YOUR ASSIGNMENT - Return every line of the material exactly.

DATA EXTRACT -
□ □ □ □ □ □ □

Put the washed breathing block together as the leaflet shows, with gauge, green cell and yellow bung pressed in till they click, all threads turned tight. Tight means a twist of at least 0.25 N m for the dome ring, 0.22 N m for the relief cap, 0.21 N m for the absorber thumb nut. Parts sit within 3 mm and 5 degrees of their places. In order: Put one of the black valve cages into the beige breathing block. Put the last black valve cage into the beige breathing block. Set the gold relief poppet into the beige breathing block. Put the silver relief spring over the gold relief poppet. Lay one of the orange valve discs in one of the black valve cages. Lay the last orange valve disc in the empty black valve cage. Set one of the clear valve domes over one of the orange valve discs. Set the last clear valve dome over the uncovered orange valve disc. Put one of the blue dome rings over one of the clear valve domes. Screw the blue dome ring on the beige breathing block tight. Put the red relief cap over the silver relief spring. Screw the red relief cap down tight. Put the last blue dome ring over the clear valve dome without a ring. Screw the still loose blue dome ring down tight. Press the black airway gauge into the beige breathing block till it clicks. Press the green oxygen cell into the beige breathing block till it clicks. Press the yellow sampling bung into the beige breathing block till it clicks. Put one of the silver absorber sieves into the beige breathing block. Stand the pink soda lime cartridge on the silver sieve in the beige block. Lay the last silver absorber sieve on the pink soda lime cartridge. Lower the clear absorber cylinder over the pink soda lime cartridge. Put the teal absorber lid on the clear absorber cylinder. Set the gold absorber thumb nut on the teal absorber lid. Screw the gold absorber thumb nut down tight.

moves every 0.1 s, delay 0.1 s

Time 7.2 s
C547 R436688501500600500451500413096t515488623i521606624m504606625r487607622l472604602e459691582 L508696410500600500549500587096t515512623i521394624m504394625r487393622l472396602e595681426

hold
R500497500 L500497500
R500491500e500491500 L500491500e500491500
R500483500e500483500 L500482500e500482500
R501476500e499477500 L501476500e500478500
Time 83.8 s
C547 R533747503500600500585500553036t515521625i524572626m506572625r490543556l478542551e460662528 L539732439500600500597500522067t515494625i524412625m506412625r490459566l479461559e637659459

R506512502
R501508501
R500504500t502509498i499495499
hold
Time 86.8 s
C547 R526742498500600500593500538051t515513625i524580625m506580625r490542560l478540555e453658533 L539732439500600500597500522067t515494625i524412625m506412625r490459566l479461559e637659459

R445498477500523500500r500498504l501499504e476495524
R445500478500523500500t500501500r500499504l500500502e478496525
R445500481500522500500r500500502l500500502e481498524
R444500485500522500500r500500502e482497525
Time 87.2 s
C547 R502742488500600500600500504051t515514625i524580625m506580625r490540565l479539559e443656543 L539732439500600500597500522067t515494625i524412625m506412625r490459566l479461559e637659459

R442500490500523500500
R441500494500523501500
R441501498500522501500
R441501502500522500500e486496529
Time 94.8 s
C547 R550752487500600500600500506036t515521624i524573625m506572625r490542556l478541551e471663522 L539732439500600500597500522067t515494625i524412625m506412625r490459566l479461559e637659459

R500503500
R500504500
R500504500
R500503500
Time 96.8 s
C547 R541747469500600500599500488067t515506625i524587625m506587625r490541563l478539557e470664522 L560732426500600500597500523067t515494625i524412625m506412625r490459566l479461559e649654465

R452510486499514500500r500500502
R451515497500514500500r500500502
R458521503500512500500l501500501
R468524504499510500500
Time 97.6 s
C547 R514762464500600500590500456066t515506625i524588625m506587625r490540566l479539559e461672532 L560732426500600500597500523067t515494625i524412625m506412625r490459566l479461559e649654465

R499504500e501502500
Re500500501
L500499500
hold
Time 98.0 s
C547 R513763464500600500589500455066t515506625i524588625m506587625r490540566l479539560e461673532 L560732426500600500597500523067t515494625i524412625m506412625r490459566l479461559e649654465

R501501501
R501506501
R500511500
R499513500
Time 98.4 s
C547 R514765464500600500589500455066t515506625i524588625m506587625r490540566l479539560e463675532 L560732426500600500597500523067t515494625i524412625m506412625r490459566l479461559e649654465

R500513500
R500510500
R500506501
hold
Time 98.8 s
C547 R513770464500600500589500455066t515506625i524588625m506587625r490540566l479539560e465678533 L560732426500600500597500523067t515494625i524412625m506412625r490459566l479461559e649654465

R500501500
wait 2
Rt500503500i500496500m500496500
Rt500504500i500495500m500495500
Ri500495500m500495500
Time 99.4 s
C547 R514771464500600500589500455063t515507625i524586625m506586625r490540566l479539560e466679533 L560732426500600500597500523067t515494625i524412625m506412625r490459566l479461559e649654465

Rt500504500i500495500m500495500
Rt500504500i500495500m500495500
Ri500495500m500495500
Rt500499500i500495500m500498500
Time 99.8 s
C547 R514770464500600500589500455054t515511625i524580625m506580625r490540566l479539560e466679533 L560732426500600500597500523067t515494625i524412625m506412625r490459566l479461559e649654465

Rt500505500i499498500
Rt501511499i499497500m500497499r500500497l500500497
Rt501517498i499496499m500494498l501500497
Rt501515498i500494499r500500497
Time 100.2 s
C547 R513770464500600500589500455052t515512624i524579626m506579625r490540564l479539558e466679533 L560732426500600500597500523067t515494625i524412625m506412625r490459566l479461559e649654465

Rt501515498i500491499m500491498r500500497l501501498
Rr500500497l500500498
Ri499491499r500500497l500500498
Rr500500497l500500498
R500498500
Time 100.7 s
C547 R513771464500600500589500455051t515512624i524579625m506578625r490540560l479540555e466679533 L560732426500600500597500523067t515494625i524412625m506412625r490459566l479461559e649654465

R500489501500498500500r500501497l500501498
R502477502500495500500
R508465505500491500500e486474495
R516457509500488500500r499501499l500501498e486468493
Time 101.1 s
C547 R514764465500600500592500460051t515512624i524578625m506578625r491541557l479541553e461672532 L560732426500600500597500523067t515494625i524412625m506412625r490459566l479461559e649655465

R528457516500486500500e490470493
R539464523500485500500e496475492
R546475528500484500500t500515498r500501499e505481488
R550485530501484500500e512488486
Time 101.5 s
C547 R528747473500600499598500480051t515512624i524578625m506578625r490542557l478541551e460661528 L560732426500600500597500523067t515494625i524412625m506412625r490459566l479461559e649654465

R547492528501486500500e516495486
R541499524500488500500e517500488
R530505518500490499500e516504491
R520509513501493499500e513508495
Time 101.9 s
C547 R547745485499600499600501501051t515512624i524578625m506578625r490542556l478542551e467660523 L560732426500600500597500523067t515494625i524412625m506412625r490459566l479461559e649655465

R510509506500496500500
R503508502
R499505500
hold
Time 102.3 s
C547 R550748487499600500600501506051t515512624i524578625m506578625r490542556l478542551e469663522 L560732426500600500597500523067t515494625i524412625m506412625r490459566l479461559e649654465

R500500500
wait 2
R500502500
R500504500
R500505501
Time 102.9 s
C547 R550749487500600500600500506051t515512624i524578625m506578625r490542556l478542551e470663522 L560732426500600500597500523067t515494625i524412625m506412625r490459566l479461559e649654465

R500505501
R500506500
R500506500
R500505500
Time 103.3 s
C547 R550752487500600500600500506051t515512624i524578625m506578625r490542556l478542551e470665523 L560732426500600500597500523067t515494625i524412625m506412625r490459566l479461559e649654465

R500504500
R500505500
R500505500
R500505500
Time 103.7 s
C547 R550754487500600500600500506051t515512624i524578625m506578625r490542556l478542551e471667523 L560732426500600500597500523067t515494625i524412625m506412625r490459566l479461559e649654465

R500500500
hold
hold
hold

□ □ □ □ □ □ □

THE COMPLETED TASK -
Put the washed breathing block together as the leaflet shows, with gauge, green cell and yellow bung pressed in till they click, all threads turned tight. Tight means a twist of at least 0.25 N m for the dome ring, 0.22 N m for the relief cap, 0.21 N m for the absorber thumb nut. Parts sit within 3 mm and 5 degrees of their places. In order: Put one of the black valve cages into the beige breathing block. Put the last black valve cage into the beige breathing block. Set the gold relief poppet into the beige breathing block. Put the silver relief spring over the gold relief poppet. Lay one of the orange valve discs in one of the black valve cages. Lay the last orange valve disc in the empty black valve cage. Set one of the clear valve domes over one of the orange valve discs. Set the last clear valve dome over the uncovered orange valve disc. Put one of the blue dome rings over one of the clear valve domes. Screw the blue dome ring on the beige breathing block tight. Put the red relief cap over the silver relief spring. Screw the red relief cap down tight. Put the last blue dome ring over the clear valve dome without a ring. Screw the still loose blue dome ring down tight. Press the black airway gauge into the beige breathing block till it clicks. Press the green oxygen cell into the beige breathing block till it clicks. Press the yellow sampling bung into the beige breathing block till it clicks. Put one of the silver absorber sieves into the beige breathing block. Stand the pink soda lime cartridge on the silver sieve in the beige block. Lay the last silver absorber sieve on the pink soda lime cartridge. Lower the clear absorber cylinder over the pink soda lime cartridge. Put the teal absorber lid on the clear absorber cylinder. Set the gold absorber thumb nut on the teal absorber lid. Screw the gold absorber thumb nut down tight.

moves every 0.1 s, delay 0.1 s

Time 7.2 s
C547 R436688501500600500451500413096t515488623i521606624m504606625r487607622l472604602e459691582 L508696410500600500549500587096t515512623i521394624m504394625r487393622l472396602e595681426

hold
R500497500 L500497500
R500491500e500491500 L500491500e500491500
R500483500e500483500 L500482500e500482500
R501476500e499477500 L501476500e500478500
Time 83.8 s
C547 R533747503500600500585500553036t515521625i524572626m506572625r490543556l478542551e460662528 L539732439500600500597500522067t515494625i524412625m506412625r490459566l479461559e637659459

R506512502
R501508501
R500504500t502509498i499495499
hold
Time 86.8 s
C547 R526742498500600500593500538051t515513625i524580625m506580625r490542560l478540555e453658533 L539732439500600500597500522067t515494625i524412625m506412625r490459566l479461559e637659459

R445498477500523500500r500498504l501499504e476495524
R445500478500523500500t500501500r500499504l500500502e478496525
R445500481500522500500r500500502l500500502e481498524
R444500485500522500500r500500502e482497525
Time 87.2 s
C547 R502742488500600500600500504051t515514625i524580625m506580625r490540565l479539559e443656543 L539732439500600500597500522067t515494625i524412625m506412625r490459566l479461559e637659459

R442500490500523500500
R441500494500523501500
R441501498500522501500
R441501502500522500500e486496529
Time 94.8 s
C547 R550752487500600500600500506036t515521624i524573625m506572625r490542556l478541551e471663522 L539732439500600500597500522067t515494625i524412625m506412625r490459566l479461559e637659459

R500503500
R500504500
R500504500
R500503500
Time 96.8 s
C547 R541747469500600500599500488067t515506625i524587625m506587625r490541563l478539557e470664522 L560732426500600500597500523067t515494625i524412625m506412625r490459566l479461559e649654465

R452510486499514500500r500500502
R451515497500514500500r500500502
R458521503500512500500l501500501
R468524504499510500500
Time 97.6 s
C547 R514762464500600500590500456066t515506625i524588625m506587625r490540566l479539559e461672532 L560732426500600500597500523067t515494625i524412625m506412625r490459566l479461559e649654465

R499504500e501502500
Re500500501
L500499500
hold
Time 98.0 s
C547 R513763464500600500589500455066t515506625i524588625m506587625r490540566l479539560e461673532 L560732426500600500597500523067t515494625i524412625m506412625r490459566l479461559e649654465

R501501501
R501506501
R500511500
R499513500
Time 98.4 s
C547 R514765464500600500589500455066t515506625i524588625m506587625r490540566l479539560e463675532 L560732426500600500597500523067t515494625i524412625m506412625r490459566l479461559e649654465

R500513500
R500510500
R500506501
hold
Time 98.8 s
C547 R513770464500600500589500455066t515506625i524588625m506587625r490540566l479539560e465678533 L560732426500600500597500523067t515494625i524412625m506412625r490459566l479461559e649654465

R500501500
wait 2
Rt500503500i500496500m500496500
Rt500504500i500495500m500495500
Ri500495500m500495500
Time 99.4 s
C547 R514771464500600500589500455063t515507625i524586625m506586625r490540566l479539560e466679533 L560732426500600500597500523067t515494625i524412625m506412625r490459566l479461559e649654465

Rt500504500i500495500m500495500
Rt500504500i500495500m500495500
Ri500495500m500495500
Rt500499500i500495500m500498500
Time 99.8 s
C547 R514770464500600500589500455054t515511625i524580625m506580625r490540566l479539560e466679533 L560732426500600500597500523067t515494625i524412625m506412625r490459566l479461559e649654465

Rt500505500i499498500
Rt501511499i499497500m500497499r500500497l500500497
Rt501517498i499496499m500494498l501500497
Rt501515498i500494499r500500497
Time 100.2 s
C547 R513770464500600500589500455052t515512624i524579626m506579625r490540564l479539558e466679533 L560732426500600500597500523067t515494625i524412625m506412625r490459566l479461559e649654465

Rt501515498i500491499m500491498r500500497l501501498
Rr500500497l500500498
Ri499491499r500500497l500500498
Rr500500497l500500498
R500498500
Time 100.7 s
C547 R513771464500600500589500455051t515512624i524579625m506578625r490540560l479540555e466679533 L560732426500600500597500523067t515494625i524412625m506412625r490459566l479461559e649654465

R500489501500498500500r500501497l500501498
R502477502500495500500
R508465505500491500500e486474495
R516457509500488500500r499501499l500501498e486468493
Time 101.1 s
C547 R514764465500600500592500460051t515512624i524578625m506578625r491541557l479541553e461672532 L560732426500600500597500523067t515494625i524412625m506412625r490459566l479461559e649655465

R528457516500486500500e490470493
R539464523500485500500e496475492
R546475528500484500500t500515498r500501499e505481488
R550485530501484500500e512488486
Time 101.5 s
C547 R528747473500600499598500480051t515512624i524578625m506578625r490542557l478541551e460661528 L560732426500600500597500523067t515494625i524412625m506412625r490459566l479461559e649654465

R547492528501486500500e516495486
R541499524500488500500e517500488
R530505518500490499500e516504491
R520509513501493499500e513508495
Time 101.9 s
C547 R547745485499600499600501501051t515512624i524578625m506578625r490542556l478542551e467660523 L560732426500600500597500523067t515494625i524412625m506412625r490459566l479461559e649655465

R510509506500496500500
R503508502
R499505500
hold
Time 102.3 s
C547 R550748487499600500600501506051t515512624i524578625m506578625r490542556l478542551e469663522 L560732426500600500597500523067t515494625i524412625m506412625r490459566l479461559e649654465

R500500500
wait 2
R500502500
R500504500
R500505501
Time 102.9 s
C547 R550749487500600500600500506051t515512624i524578625m506578625r490542556l478542551e470663522 L560732426500600500597500523067t515494625i524412625m506412625r490459566l479461559e649654465

R500505501
R500506500
R500506500
R500505500
Time 103.3 s
C547 R550752487500600500600500506051t515512624i524578625m506578625r490542556l478542551e470665523 L560732426500600500597500523067t515494625i524412625m506412625r490459566l479461559e649654465

R500504500
R500505500
R500505500
R500505500
Time 103.7 s
C547 R550754487500600500600500506051t515512624i524578625m506578625r490542556l478542551e471667523 L560732426500600500597500523067t515494625i524412625m506412625r490459566l479461559e649654465

R500500500
hold
hold
hold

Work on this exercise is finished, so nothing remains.